- Born: Eudoxia M. Muller June 14, 1919 Flushing, New York
- Died: January 20, 2008 (aged 88) Belmont, Massachusetts
- Known for: Painting
- Spouse: Robert Burns Woodward ​ ​(m. 1946)​

= Eudoxia Woodward =

American painter and chemistry researcher

Eudoxia Muller Woodward (June 14, 1919 - January 20, 2008) was an American artist and chemistry researcher. She was known for her work with Edwin H. Land at the Polaroid Corporation, where her research helped produce the Vectograph and the earliest forms of Polaroid instant photography.

==Education and personal life==
Born Eudoxia M. Muller in Flushing, New York, to Olga Popoff Muller, a sculptor, and John Muller an architect, she grew up in New York City. She attended St. Agatha’s School for high school and went on to receive her bachelor's degree from Smith College. She then settled in Boston, Massachusetts.

While at Polaroid, she met Robert Burns Woodward, who had been hired as a consultant. They married in September 1946 and had two children.

== Work at Polaroid ==
As a researcher at Polaroid, Woodward worked on Vectographs and research dedicated to instant photography. In 1944, Woodward worked on a special project (SX-70) led by Edwin Land that was dedicated to instant photography and the creation of an instant film camera. Woodward was the first person to ever see a Polaroid instant picture developed as part of her work with the SX-70 project.

==Post-Polaroid career==
After leaving Polaroid, she taught art at the Belmont Day School in Belmont, Massachusetts, and at retirement communities.

The title of Woodward's 1977 art show in Boston, "Flowers - Art or Science?", exemplified the contradictions in her work. Her watercolor Pentagonal Red Hibiscus, displayed at a show in 1995 at the Francesca Anderson Fine Art gallery in Lexington, exemplified the unity she found in the two approaches to experience.

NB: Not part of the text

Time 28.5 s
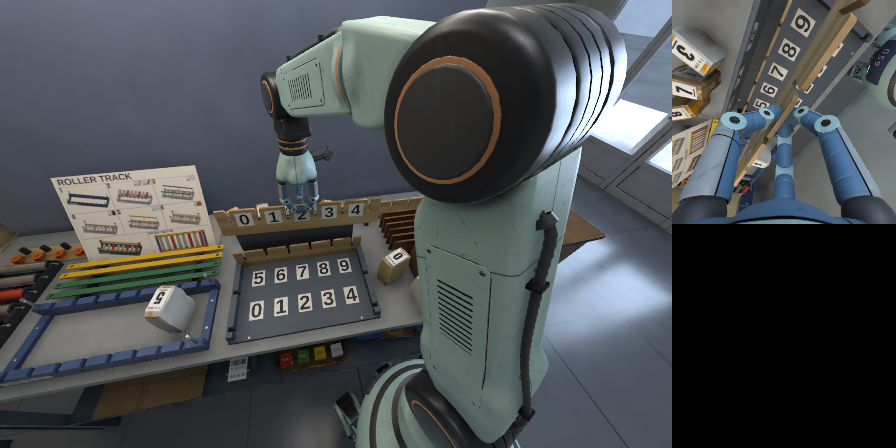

For the Pentagonal Red Hibiscus she said she had plotted four views of the blossom against a pentagon. Her works have been shown in exhibitions at, among other sites, the DeCordova Museum and her alma mater, Smith College.

Variously, Woodward served on the boards of the Boston Museum of Science, the Boston Museum of Fine Arts, and the Cambridge Art Association. In 2002, the New England Watercolor Society awarded Woodward the "Stanhope Framers Prize".

In 2008, she died of cancer at her home in Belmont, Massachusetts.